Abstract:
Rotary shears for dividing sheet steel strips for sheet steel panels into several bands including a machine frame, two blade shafts rotatably mounted in a machine frame at an adjustable distance apart and at least one of which is driven, roller blades which can be positioned axially on the blade shafts, a manipulator which can slide on the machine frame parallel to the blade shafts and which positions the roller blades axially on the blade shafts and releasable clamps for clamping the roller blades on the blade shafts in predetermined positions. All roller blades can be positioned on the blade shafts individually and independently of each other by the manipulator and can be clamped on the blade shafts individually and independently of each other by the clamps.

Description:
FIELD OF THE INVENTION 
     The invention relates to rotary shears for dividing sheet metal bands or sheet metal panels into several strips. 

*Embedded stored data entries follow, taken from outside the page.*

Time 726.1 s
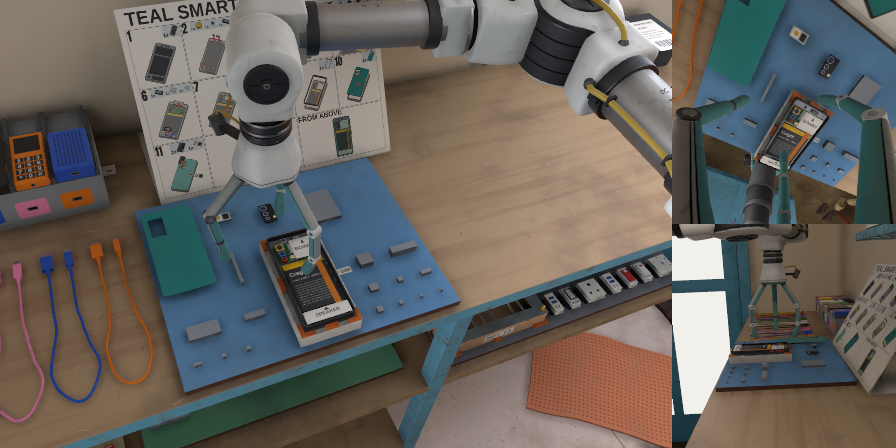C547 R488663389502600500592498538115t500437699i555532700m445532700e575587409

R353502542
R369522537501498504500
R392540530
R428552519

     BACKGROUND OF THE INVENTION 
     In known rotary shears of this type (leaflet of the Fagor company from &#34;MM Maschinenmarkt&#34;, No. 29/1989), each blade shaft is surrounded by a sleeve, on which the roller blades are axially positionable. The sleeve can be expanded due to hydraulic medium introduced between the blade shaft and the sleeve and this causes the roller blades to be clamped on the blade shaft. This has the disadvantage that all the roller blades are always either clamped on the blade shaft or displaceable thereon when unclamped. It must therefore be feared, in particular, that when a roller blade is positioned, it will alter its position again, for example due to vibrations of the machine, so that, finally, exact distances between the roller blades cannot be set. Moreover, the manipulator of the known rotary shears is designed such that the roller blades of the lower blade shaft can be adjusted only by taking along the roller blades on the upper blade shaft and the manipulator, when the roller blades on the upper blade shaft are to be adjusted individually, must perform a lifting movement in order to get free of the roller blades of the lower blade shaft. This means that the positioning of the roller blades on their blade shafts is time-consuming and complicated. 

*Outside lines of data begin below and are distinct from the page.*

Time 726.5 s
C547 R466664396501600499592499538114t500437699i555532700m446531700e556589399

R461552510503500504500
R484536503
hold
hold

     SUMMARY OF THE INVENTION 
     The object of the invention is to improve rotary shears of the generic type such that the positioning of the roller blades on their blade shafts can be carried out quickly and simply by the manipulator and the roller blades can no longer leave the positions they have taken up as long as additional roller blades are being adjusted on the blade shaft. 
    
    
     BRIEF DESCRIPTION OF THE DRAWINGS 
     The following description of preferred embodiments of the invention serves to explain the invention in greater detail in conjunction with the attached drawings. In the drawings, 
     FIG. 1 is a schematic front view of rotary shears; 
     FIG. 2 is a sectional view along line 2--2 in FIG. 1; 
     FIG. 3 is a sectional view along line 3--3 in FIG. 1; 
     FIG. 4 is a schematic plan view of a manipulator with associated roller blade according to line 4--4 in FIG. 1; 
     FIG. 5 is an axial sectional view of a mechanical roller blade clamping means; 
     FIG. 6 is an axial sectional view of a hydraulic roller blade clamping means; 
     FIG. 7 is a front view of the clamping means of FIG. 6; 
     FIG. 8 shows a preferred roller blade arrangement and 
     FIG. 9 shows a different, preferred roller blade arrangement. 
    
    
     DESCRIPTION OF THE PREFERRED EMBODIMENT 
     The rotary shears 1 illustrated schematically in FIG. 1 comprise a machine frame 2 with two blade shafts 5, 6 rotatably mounted in stands 3, 4 of this frame. The blade shafts are adjustable relative to one another in a manner to be described so that the distance between them can be set. The (in FIG. 1) lower blade shaft 6 is drivable directly via a drive pulley 7 in the known manner by a motor (not illustrated) which is mounted in the machine frame 2. 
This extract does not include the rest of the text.